Challenge #2: In your own space, write a promo, manifesto or primer for your fave character, ship or fandom.
So I already did this a couple of Snowflakes ago for the one fandom I shamelessly want to lure people into, lol:
Dragaera promo from 2020.
But I was thinking of what else I both love enough and is obscure enough (in the Anglosphere) that it merits a promo, and I had
Monday Begins on Saturday on the brain, courtesy of Yuletide (♥!) and it's been ages since I've pitched it to people en masse as opposed to chatting about it with individuals, and since then there's been a very good translation and an e-book format, so, let's do this!
'Monday' is a delightful urban fantasy/satire? sci-fi fairy tale? from the giants of Soviet SF,
the Brothers Strugatsky (whose work I heartily recommend in general! I cannot vouch for the translations, except that they exist, but I recommend, to anyone who enjoyed Cixin Liu's The Three-Body Problem,
Definitely Maybe [За миллиард лет до конца света / A Billion Years Before the End of the World], which engages with similarly interesting ideas, and
Roadside Picnic to anyone looking to get their heart broken in the best way -- but I digress). 'Monday' was written in 1964, but holds up surprisingly well, IMO, with some caveats I'll mention below, and has a really good
English translation available from Andrew Bromfield* (as Monday Starts on Saturday), including a Kindle version. (Apparently there's also an audiobook, but I don't know anything about what it's like.)

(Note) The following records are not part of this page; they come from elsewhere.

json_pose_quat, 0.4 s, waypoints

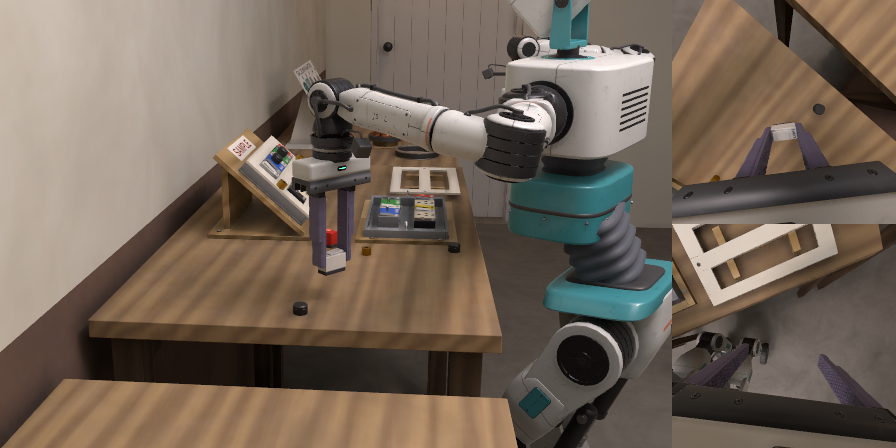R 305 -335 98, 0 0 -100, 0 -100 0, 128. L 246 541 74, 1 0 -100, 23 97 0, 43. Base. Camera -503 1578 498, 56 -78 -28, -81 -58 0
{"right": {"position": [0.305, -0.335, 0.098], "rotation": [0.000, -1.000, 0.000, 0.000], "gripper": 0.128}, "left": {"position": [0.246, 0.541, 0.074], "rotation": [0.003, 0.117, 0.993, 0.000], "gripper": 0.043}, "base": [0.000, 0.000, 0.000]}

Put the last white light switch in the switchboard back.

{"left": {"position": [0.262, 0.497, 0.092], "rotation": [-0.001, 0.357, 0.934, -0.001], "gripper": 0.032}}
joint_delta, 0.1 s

The premise of the story -- look, I'm not going to go all "Harry Potter meets Discworld", even though there are reasons to compare it to both of those things. But the premise of the story is, Sasha Privalov is a young computer programmer who serendipitously ends up in a town in northern Russia where the National Research Institute for Thaumaturgy and Wizardry is based (there is a cute acronym which I will let you discover for yourself; this is just a literal translation of the Russian name). The book consists of three novellas? novelettes? in a trench coat following his adventures. In the first one, he wanders about the town and the premises, encountering denizens of Russian fairy tales and trying to use the scientific method to figure out what's going on -- and (spoiler, lol) decides to stay. The second novella is a slice-of-life of the workings of the institute, complete with academic rivalries, bureaucracy, exciting serious research and entirely bullshit research, the atmosphere of passionate people working together on Big Things and also having to deal with petty nonsense, etc. The third novella has more of the slice-of-life stuff, but also features a neat scientific/magical mystery and an unusual take on time-travel / travel into literary worlds. All three novellas feature the same extended cast of characters and Sasha Privalov as the protagonist and narrator.

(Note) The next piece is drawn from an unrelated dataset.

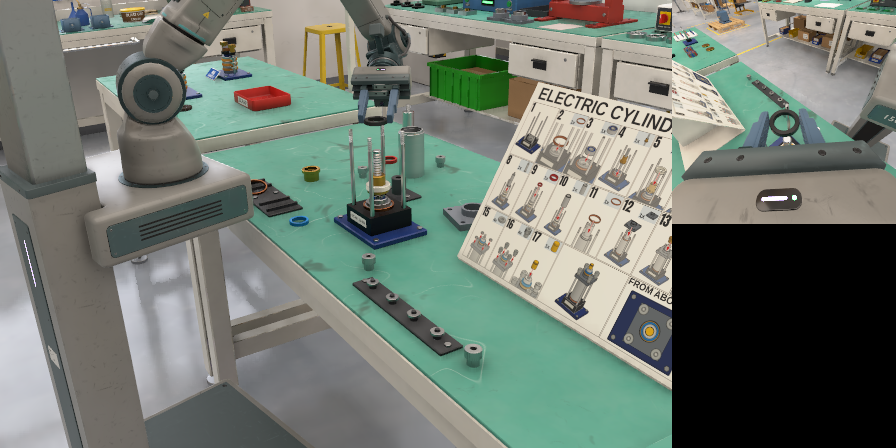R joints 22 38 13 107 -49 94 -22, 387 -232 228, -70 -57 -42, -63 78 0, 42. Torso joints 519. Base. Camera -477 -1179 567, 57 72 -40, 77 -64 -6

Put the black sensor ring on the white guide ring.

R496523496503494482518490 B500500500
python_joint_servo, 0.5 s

This is a really funny book! The fractured fairy tale stuff is funny, the academic and Soviet bureaucracy satire is fabulous, and there's also just some really funny stuff besides those kinds of humor. It is also one of those books that can be enjoyed by both children and adults, IMO -- I read and loved it at ten, but have also introduced it to friends who were adults when they encountered it, and they also loved it.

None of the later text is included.